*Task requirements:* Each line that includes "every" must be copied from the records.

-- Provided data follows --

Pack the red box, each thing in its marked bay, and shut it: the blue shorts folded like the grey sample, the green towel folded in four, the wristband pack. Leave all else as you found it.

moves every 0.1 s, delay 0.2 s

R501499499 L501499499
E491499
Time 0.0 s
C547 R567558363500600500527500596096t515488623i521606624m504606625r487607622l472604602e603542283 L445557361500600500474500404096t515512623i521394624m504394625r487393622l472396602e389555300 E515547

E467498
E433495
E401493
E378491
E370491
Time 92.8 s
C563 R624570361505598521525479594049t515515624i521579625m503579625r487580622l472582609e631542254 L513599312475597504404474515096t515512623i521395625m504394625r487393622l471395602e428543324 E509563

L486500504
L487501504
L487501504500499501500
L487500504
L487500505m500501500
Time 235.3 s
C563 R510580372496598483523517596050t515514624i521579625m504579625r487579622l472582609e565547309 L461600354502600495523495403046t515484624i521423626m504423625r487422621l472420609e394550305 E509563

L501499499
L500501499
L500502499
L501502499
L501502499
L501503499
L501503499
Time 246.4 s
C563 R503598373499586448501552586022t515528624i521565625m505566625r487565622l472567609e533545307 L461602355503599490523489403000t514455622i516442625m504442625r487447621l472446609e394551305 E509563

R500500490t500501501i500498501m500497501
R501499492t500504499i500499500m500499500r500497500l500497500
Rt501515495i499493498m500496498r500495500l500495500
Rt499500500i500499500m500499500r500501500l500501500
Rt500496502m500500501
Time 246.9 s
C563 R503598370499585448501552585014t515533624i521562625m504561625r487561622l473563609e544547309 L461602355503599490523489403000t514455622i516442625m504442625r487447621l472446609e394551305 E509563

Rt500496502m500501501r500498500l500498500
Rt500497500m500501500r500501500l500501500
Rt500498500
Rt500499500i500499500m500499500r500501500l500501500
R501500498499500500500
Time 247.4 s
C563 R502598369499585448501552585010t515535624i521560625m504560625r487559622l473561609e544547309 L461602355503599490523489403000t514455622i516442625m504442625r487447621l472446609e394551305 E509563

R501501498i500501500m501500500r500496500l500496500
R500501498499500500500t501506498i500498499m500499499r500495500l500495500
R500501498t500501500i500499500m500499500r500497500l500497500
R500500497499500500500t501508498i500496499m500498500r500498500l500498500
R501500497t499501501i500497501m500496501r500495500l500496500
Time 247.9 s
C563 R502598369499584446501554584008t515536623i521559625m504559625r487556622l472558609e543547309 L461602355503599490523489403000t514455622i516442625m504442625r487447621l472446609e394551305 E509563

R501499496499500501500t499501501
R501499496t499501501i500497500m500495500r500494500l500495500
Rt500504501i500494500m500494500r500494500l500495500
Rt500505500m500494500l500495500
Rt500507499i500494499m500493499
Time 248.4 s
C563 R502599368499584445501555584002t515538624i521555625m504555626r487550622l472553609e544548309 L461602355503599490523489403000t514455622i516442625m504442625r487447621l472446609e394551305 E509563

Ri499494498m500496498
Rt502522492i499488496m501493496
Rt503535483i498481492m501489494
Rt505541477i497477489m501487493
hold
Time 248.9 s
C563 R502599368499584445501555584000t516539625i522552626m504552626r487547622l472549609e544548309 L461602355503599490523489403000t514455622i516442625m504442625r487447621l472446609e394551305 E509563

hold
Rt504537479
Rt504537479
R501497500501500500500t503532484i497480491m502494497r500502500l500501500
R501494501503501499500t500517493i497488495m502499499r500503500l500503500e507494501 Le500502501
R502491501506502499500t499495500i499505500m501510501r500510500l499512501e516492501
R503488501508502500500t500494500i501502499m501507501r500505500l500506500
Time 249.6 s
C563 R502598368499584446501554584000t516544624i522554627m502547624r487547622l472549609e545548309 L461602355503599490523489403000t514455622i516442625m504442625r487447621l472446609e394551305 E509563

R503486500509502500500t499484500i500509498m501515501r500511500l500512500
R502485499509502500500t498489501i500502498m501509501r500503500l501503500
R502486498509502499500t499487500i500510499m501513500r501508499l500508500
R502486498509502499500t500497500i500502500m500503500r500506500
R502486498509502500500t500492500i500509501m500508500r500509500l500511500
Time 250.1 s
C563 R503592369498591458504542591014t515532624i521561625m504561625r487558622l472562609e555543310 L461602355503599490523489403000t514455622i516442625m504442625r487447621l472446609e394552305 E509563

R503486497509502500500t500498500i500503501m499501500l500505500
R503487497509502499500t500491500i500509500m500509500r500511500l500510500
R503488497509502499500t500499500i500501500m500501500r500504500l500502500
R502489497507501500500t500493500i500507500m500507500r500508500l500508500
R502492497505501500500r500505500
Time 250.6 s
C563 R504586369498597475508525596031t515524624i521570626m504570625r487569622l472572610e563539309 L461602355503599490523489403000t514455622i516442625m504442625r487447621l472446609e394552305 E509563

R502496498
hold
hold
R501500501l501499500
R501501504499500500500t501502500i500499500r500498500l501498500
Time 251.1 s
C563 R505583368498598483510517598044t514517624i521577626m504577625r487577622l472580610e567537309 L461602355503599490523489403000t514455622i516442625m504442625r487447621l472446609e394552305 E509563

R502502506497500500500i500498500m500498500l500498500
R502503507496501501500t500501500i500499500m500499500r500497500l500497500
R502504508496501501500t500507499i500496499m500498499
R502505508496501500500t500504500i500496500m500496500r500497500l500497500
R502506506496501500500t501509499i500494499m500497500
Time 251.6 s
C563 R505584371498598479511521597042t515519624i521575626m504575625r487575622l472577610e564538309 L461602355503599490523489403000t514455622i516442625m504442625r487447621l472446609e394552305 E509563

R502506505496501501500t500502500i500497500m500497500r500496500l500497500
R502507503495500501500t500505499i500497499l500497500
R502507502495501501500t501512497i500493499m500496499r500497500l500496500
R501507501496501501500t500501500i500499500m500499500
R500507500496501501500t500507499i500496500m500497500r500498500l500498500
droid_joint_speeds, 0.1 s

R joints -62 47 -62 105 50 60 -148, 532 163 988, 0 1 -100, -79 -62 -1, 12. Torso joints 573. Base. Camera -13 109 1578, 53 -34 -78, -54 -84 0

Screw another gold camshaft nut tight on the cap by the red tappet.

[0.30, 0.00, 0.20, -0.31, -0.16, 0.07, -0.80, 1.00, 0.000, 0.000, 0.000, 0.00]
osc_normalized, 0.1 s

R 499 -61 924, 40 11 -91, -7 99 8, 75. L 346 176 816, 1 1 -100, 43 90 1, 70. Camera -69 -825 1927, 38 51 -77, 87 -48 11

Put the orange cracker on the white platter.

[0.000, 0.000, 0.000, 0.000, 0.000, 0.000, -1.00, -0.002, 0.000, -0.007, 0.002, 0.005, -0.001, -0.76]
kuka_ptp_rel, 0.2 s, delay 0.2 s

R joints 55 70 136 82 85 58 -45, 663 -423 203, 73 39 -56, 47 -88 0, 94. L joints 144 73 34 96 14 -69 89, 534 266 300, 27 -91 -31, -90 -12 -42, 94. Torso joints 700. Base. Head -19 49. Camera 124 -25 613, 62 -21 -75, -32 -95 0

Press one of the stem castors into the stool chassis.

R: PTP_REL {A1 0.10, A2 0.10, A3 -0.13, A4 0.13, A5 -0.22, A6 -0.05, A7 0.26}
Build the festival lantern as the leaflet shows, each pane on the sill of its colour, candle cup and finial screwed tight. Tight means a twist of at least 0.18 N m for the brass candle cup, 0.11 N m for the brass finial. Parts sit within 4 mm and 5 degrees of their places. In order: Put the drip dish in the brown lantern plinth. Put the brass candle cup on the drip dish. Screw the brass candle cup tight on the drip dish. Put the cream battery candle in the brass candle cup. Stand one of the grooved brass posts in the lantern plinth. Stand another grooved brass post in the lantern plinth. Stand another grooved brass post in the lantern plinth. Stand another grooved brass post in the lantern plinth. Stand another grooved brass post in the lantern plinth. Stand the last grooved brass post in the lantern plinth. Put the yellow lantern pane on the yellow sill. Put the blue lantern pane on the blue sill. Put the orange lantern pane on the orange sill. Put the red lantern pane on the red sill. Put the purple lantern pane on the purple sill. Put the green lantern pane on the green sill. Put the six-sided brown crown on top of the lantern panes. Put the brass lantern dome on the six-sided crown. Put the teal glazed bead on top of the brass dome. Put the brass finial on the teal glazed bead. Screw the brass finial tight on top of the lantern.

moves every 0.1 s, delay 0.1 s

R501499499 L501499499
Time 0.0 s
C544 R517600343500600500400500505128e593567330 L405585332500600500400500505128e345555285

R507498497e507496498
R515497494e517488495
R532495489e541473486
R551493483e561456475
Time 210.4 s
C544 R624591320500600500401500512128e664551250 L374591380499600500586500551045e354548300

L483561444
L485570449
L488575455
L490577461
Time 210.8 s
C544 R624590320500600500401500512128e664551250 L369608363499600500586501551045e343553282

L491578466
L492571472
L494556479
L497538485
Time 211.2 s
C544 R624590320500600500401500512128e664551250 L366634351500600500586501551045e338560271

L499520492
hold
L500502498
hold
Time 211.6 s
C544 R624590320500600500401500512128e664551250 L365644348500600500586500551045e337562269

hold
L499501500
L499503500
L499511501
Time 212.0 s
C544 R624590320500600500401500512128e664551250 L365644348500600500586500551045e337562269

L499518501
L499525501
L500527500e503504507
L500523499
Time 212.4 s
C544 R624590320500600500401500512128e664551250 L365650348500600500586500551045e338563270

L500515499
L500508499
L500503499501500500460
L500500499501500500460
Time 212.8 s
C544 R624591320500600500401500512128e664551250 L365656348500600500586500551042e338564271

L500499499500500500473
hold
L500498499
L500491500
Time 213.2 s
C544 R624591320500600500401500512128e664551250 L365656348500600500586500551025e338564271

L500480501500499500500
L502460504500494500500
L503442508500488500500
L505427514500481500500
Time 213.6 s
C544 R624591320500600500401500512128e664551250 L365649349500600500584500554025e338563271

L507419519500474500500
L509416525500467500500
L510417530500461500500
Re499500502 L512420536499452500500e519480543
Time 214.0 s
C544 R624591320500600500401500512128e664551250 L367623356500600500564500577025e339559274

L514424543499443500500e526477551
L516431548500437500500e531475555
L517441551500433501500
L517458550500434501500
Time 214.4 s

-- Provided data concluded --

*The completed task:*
moves every 0.1 s, delay 0.2 s
moves every 0.1 s, delay 0.1 s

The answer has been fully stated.